Генри откинулся назад, прислонившись спиной к лестнице, широко развел руки и потянулся. Я подался вперед и, глядя ему в глаза, положил локти на стол.
— Нет. Я бы хотел… Вообще-то… вообще-то я собирался сказать тебе кое-что, Генри. Пару вещей. Я намерен уйти из «Силверберча». Пришел к выводу, что оно того не стоит. Постоянное давление, тягомотина… Никакого удовольствия. Понял не сразу, да и признаться в подобной ереси непросто, но работа и впрямь нудная и утомительная. Мне вот интересно, ты не мог бы предложить мне что-нибудь в газете?

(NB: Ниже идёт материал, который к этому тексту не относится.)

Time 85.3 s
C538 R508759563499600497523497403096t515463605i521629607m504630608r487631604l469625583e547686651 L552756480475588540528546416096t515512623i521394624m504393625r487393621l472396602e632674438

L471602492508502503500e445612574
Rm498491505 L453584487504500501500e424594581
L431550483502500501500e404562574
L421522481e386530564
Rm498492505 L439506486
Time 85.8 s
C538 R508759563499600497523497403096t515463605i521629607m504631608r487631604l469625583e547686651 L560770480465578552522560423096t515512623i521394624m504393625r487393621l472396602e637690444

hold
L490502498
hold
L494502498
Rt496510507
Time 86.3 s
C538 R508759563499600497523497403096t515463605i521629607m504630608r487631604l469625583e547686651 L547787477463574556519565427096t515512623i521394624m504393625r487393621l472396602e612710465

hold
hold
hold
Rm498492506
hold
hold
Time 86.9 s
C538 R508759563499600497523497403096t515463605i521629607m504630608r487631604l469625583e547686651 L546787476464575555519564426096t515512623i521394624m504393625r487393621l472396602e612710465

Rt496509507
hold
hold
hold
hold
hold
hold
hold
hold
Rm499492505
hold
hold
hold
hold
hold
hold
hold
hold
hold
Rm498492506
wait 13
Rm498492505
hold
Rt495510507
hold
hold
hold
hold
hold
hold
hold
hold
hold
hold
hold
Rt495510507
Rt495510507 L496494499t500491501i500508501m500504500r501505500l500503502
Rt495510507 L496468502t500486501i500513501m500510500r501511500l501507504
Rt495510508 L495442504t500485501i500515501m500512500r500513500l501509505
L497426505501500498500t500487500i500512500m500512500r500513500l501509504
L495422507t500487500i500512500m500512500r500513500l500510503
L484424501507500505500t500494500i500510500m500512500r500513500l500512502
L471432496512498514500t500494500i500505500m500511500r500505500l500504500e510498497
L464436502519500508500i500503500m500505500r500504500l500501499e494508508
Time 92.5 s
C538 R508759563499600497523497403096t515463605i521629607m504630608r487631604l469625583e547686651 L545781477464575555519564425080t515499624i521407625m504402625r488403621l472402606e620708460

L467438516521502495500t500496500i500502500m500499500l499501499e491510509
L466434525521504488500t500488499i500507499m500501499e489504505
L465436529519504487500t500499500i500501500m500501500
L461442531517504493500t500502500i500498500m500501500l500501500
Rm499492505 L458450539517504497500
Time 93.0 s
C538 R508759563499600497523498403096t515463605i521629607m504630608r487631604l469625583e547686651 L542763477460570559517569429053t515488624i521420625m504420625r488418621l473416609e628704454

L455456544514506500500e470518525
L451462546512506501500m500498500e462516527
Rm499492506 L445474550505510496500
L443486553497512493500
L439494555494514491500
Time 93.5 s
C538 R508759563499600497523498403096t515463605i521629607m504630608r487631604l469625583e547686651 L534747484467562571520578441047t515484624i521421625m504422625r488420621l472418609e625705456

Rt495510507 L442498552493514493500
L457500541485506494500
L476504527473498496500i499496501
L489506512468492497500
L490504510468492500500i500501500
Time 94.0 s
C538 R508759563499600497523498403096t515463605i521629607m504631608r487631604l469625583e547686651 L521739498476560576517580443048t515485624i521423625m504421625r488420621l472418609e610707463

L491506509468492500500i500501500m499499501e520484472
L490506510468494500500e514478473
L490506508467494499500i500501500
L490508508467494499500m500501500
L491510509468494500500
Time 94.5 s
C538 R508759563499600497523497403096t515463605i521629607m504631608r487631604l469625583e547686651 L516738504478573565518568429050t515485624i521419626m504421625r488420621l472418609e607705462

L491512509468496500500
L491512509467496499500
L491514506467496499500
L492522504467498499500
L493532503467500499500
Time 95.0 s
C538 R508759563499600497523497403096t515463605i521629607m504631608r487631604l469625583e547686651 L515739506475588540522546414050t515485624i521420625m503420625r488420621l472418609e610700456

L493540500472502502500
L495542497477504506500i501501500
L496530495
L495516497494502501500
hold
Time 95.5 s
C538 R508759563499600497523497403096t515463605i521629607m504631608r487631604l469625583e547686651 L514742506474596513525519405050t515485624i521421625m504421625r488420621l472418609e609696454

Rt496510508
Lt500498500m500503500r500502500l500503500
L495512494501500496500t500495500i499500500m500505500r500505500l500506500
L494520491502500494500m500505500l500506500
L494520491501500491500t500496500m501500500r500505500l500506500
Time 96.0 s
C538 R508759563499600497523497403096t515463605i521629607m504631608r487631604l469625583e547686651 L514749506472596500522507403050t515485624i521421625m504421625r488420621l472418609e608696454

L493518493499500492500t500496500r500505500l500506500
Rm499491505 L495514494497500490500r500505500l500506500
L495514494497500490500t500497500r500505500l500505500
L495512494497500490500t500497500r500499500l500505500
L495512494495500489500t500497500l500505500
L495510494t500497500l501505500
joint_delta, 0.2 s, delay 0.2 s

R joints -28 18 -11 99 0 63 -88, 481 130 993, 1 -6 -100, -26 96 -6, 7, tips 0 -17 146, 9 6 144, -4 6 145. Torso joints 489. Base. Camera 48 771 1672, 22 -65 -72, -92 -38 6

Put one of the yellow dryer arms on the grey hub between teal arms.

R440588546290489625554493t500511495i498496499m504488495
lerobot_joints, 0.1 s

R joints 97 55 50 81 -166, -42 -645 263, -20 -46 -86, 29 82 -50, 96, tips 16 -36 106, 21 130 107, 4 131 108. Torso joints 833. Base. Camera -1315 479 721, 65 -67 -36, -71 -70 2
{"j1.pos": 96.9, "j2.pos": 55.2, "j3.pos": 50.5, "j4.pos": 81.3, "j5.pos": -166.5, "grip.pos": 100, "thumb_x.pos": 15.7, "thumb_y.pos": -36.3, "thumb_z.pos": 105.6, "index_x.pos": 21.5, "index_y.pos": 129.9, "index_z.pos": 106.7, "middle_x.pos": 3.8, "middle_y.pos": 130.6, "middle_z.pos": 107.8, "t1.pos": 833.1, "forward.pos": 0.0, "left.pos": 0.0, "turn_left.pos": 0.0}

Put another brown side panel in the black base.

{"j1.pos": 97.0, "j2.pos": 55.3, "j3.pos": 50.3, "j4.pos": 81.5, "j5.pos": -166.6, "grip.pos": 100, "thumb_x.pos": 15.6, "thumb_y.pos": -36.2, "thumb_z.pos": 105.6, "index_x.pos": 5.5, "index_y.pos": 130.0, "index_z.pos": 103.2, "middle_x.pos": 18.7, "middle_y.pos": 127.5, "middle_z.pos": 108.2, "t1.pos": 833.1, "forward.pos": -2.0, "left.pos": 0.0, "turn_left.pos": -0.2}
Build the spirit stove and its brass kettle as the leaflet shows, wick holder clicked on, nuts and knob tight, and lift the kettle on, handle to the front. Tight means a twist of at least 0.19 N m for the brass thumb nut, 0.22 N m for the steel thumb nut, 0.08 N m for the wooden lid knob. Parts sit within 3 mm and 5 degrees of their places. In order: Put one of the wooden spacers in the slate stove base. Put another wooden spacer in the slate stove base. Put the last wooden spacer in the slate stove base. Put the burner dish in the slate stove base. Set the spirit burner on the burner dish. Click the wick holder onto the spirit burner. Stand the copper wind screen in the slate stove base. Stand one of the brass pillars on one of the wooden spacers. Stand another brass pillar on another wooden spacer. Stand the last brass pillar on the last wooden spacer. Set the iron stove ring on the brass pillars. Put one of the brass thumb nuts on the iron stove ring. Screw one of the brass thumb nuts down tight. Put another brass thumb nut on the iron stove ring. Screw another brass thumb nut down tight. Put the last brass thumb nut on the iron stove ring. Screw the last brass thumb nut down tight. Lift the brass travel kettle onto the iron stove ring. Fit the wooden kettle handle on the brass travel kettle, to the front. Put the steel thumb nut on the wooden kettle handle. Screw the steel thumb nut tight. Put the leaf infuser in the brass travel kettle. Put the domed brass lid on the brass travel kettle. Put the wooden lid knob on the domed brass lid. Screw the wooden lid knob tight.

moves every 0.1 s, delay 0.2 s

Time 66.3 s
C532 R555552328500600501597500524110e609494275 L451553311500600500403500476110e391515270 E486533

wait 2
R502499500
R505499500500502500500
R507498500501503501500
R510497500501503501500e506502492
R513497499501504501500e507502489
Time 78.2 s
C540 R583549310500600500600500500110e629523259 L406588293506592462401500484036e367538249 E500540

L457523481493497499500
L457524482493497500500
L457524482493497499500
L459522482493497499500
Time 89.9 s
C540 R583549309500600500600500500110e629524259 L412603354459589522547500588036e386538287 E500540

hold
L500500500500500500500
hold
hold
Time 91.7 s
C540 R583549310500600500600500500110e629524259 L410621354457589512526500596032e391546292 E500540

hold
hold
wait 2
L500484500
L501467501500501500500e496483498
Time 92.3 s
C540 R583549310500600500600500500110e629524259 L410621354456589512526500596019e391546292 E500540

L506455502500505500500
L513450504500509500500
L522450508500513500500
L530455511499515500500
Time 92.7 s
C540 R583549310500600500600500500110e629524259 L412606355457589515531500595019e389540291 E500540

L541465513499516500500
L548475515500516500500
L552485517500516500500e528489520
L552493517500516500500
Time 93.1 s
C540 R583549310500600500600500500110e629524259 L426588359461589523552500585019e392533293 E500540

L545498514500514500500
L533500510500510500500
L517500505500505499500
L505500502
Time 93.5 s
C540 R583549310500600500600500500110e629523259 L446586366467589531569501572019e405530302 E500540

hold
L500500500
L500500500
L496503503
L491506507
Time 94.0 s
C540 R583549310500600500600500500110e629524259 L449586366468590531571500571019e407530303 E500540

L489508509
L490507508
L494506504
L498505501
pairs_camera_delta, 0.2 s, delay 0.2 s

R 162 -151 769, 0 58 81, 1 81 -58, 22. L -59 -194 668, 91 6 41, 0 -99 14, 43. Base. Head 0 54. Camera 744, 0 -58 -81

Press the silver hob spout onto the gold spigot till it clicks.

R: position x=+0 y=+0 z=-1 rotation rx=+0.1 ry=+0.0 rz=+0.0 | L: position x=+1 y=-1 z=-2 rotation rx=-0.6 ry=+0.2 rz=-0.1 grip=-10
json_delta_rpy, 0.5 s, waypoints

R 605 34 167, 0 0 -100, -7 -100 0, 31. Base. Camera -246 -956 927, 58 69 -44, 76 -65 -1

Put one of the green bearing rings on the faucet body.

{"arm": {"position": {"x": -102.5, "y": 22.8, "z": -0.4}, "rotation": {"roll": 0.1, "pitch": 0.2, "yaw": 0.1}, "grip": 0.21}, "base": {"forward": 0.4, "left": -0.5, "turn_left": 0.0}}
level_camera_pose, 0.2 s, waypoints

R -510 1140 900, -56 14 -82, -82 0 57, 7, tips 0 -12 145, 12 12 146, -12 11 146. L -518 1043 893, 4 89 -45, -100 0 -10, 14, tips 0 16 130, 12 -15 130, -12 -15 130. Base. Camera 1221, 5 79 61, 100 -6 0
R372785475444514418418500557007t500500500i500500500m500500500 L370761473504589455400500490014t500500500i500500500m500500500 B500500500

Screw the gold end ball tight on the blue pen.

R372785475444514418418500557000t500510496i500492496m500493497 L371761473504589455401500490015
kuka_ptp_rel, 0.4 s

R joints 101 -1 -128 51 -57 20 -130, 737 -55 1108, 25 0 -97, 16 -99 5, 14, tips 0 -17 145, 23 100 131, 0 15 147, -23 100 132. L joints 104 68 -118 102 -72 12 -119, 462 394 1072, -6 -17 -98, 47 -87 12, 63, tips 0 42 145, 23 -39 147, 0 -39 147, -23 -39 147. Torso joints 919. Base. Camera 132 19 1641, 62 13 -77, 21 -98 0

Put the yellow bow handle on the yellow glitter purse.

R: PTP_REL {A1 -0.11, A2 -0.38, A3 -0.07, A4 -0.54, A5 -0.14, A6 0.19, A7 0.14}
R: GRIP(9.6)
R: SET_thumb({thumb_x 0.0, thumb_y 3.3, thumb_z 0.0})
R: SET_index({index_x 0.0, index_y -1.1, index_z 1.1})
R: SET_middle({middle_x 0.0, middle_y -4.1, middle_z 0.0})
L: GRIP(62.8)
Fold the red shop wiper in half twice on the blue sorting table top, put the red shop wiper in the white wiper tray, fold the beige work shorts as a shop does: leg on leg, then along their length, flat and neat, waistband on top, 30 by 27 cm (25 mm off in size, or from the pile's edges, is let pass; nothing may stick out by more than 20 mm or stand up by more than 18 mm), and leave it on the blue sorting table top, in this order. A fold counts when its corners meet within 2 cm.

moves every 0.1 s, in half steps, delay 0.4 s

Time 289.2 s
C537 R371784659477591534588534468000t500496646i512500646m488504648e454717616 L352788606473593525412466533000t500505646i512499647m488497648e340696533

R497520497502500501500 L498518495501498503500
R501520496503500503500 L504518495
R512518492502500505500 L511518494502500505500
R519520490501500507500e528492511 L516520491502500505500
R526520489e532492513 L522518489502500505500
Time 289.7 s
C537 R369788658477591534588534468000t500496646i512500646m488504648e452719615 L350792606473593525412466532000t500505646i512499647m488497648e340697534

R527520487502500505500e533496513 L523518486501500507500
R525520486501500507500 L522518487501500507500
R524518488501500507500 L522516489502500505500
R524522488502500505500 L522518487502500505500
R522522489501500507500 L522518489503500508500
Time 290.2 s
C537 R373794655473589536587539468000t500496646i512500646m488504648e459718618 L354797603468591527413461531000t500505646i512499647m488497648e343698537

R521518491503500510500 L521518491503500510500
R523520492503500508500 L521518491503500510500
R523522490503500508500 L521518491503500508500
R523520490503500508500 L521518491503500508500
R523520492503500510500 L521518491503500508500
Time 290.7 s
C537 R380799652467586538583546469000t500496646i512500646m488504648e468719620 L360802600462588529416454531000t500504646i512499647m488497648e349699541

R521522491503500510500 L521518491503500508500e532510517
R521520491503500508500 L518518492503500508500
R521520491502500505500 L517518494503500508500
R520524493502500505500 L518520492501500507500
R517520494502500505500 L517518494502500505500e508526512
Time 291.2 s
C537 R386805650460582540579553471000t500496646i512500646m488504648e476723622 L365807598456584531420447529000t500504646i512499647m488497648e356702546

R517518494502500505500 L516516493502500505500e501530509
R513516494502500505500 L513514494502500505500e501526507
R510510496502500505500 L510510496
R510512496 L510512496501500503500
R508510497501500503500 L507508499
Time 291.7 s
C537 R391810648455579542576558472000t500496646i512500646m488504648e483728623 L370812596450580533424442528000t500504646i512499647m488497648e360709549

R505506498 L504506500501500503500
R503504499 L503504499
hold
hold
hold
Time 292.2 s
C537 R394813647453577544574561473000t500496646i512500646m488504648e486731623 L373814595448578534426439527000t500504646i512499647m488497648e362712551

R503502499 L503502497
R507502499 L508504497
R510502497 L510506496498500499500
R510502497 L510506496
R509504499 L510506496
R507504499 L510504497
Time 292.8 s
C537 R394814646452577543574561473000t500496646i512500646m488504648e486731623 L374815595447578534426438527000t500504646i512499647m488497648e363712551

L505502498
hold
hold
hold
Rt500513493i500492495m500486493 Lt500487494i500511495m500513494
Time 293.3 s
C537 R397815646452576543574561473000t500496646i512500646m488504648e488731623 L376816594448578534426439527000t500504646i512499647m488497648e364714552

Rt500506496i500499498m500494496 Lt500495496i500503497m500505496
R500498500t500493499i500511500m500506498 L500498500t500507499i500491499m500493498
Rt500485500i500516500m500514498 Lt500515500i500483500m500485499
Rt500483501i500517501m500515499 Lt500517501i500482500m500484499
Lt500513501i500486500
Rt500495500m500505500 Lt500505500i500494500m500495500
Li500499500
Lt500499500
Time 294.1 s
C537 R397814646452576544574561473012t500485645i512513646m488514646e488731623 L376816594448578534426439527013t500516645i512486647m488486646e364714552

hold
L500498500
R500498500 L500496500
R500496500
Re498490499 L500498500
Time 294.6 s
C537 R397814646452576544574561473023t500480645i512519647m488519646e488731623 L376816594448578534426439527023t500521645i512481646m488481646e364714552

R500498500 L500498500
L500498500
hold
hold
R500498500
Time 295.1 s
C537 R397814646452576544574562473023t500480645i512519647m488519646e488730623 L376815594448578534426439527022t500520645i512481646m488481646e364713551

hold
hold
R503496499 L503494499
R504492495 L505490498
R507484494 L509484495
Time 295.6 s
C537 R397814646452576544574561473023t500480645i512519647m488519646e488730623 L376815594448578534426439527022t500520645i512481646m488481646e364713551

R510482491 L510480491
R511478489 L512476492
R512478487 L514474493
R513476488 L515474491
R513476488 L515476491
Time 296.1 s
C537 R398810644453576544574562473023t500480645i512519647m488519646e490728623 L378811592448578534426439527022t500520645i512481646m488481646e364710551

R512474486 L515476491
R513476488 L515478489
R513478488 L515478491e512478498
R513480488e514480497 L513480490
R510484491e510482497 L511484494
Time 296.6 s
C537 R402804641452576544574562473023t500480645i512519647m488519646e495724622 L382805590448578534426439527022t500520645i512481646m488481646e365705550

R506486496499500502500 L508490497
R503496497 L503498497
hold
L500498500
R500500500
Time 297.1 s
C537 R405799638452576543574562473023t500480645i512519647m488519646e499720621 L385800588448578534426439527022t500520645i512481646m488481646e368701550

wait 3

— Э-э… то есть… Черт возьми, Чарли, это же отличная новость. Конечно, я поговорю с отцом. Уверен, что-нибудь получится. Дела сейчас идут не блестяще, но бизнес у нас небольшой, на плаву держимся, хотя многие уже пошли ко дну. Я так понимаю, ты хотел бы что-то по театральной части? Уверен, что сработаешься с Жерве Верити? Он ужас какой хищник, этот гей…
— Мне очень нужна эта работа. И если, чтобы получить ее, надо отсосать у мистера Верити, ну что ж, я готов. Я знаю, Генри, как тебе нравится то, что ты делаешь, и тоже хочу работать с удовольствием.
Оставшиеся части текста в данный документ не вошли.